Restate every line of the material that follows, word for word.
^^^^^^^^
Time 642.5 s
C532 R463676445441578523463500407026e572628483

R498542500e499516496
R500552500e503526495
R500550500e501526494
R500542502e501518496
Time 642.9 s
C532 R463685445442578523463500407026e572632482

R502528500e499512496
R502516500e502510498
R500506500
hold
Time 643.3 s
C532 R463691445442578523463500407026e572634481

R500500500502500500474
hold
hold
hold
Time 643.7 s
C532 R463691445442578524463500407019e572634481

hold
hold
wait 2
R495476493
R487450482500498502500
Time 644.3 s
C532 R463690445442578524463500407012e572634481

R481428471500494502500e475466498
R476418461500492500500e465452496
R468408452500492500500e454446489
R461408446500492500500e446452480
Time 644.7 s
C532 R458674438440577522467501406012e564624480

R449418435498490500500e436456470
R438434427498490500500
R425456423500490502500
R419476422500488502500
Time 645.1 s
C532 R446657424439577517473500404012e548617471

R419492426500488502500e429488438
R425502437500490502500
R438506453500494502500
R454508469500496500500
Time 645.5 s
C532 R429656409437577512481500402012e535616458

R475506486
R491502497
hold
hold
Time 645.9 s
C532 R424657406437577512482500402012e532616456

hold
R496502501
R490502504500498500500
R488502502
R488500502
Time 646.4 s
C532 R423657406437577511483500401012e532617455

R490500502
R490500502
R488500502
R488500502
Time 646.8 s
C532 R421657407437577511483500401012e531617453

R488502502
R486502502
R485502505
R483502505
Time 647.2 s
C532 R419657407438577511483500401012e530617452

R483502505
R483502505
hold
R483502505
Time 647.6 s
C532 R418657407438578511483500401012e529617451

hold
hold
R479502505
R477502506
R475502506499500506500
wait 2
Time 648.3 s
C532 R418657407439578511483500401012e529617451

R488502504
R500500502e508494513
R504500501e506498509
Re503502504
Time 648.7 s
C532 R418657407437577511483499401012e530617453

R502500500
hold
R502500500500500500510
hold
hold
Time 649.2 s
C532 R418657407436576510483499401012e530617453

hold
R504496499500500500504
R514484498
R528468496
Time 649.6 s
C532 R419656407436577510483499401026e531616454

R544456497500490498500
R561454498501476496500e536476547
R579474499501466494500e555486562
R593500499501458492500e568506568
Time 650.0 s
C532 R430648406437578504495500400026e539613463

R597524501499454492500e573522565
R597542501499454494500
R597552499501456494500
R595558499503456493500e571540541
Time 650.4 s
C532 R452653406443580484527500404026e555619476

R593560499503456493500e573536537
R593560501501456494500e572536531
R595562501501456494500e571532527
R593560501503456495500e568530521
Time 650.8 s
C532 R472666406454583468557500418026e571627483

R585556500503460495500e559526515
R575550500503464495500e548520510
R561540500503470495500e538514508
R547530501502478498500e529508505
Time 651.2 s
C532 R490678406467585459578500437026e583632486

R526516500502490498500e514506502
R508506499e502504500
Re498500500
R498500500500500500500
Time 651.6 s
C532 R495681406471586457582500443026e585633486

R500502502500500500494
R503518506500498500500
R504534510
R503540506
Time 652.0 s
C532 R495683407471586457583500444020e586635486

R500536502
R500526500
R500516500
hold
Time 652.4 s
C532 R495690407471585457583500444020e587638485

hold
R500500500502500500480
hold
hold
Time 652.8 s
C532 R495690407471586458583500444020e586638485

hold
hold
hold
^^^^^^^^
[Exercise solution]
Time 642.5 s
C532 R463676445441578523463500407026e572628483

R498542500e499516496
R500552500e503526495
R500550500e501526494
R500542502e501518496
Time 642.9 s
C532 R463685445442578523463500407026e572632482

R502528500e499512496
R502516500e502510498
R500506500
hold
Time 643.3 s
C532 R463691445442578523463500407026e572634481

R500500500502500500474
hold
hold
hold
Time 643.7 s
C532 R463691445442578524463500407019e572634481

hold
hold
wait 2
R495476493
R487450482500498502500
Time 644.3 s
C532 R463690445442578524463500407012e572634481

R481428471500494502500e475466498
R476418461500492500500e465452496
R468408452500492500500e454446489
R461408446500492500500e446452480
Time 644.7 s
C532 R458674438440577522467501406012e564624480

R449418435498490500500e436456470
R438434427498490500500
R425456423500490502500
R419476422500488502500
Time 645.1 s
C532 R446657424439577517473500404012e548617471

R419492426500488502500e429488438
R425502437500490502500
R438506453500494502500
R454508469500496500500
Time 645.5 s
C532 R429656409437577512481500402012e535616458

R475506486
R491502497
hold
hold
Time 645.9 s
C532 R424657406437577512482500402012e532616456

hold
R496502501
R490502504500498500500
R488502502
R488500502
Time 646.4 s
C532 R423657406437577511483500401012e532617455

R490500502
R490500502
R488500502
R488500502
Time 646.8 s
C532 R421657407437577511483500401012e531617453

R488502502
R486502502
R485502505
R483502505
Time 647.2 s
C532 R419657407438577511483500401012e530617452

R483502505
R483502505
hold
R483502505
Time 647.6 s
C532 R418657407438578511483500401012e529617451

hold
hold
R479502505
R477502506
R475502506499500506500
wait 2
Time 648.3 s
C532 R418657407439578511483500401012e529617451

R488502504
R500500502e508494513
R504500501e506498509
Re503502504
Time 648.7 s
C532 R418657407437577511483499401012e530617453

R502500500
hold
R502500500500500500510
hold
hold
Time 649.2 s
C532 R418657407436576510483499401012e530617453

hold
R504496499500500500504
R514484498
R528468496
Time 649.6 s
C532 R419656407436577510483499401026e531616454

R544456497500490498500
R561454498501476496500e536476547
R579474499501466494500e555486562
R593500499501458492500e568506568
Time 650.0 s
C532 R430648406437578504495500400026e539613463

R597524501499454492500e573522565
R597542501499454494500
R597552499501456494500
R595558499503456493500e571540541
Time 650.4 s
C532 R452653406443580484527500404026e555619476

R593560499503456493500e573536537
R593560501501456494500e572536531
R595562501501456494500e571532527
R593560501503456495500e568530521
Time 650.8 s
C532 R472666406454583468557500418026e571627483

R585556500503460495500e559526515
R575550500503464495500e548520510
R561540500503470495500e538514508
R547530501502478498500e529508505
Time 651.2 s
C532 R490678406467585459578500437026e583632486

R526516500502490498500e514506502
R508506499e502504500
Re498500500
R498500500500500500500
Time 651.6 s
C532 R495681406471586457582500443026e585633486

R500502502500500500494
R503518506500498500500
R504534510
R503540506
Time 652.0 s
C532 R495683407471586457583500444020e586635486

R500536502
R500526500
R500516500
hold
Time 652.4 s
C532 R495690407471585457583500444020e587638485

hold
R500500500502500500480
hold
hold
Time 652.8 s
C532 R495690407471586458583500444020e586638485

hold
hold
hold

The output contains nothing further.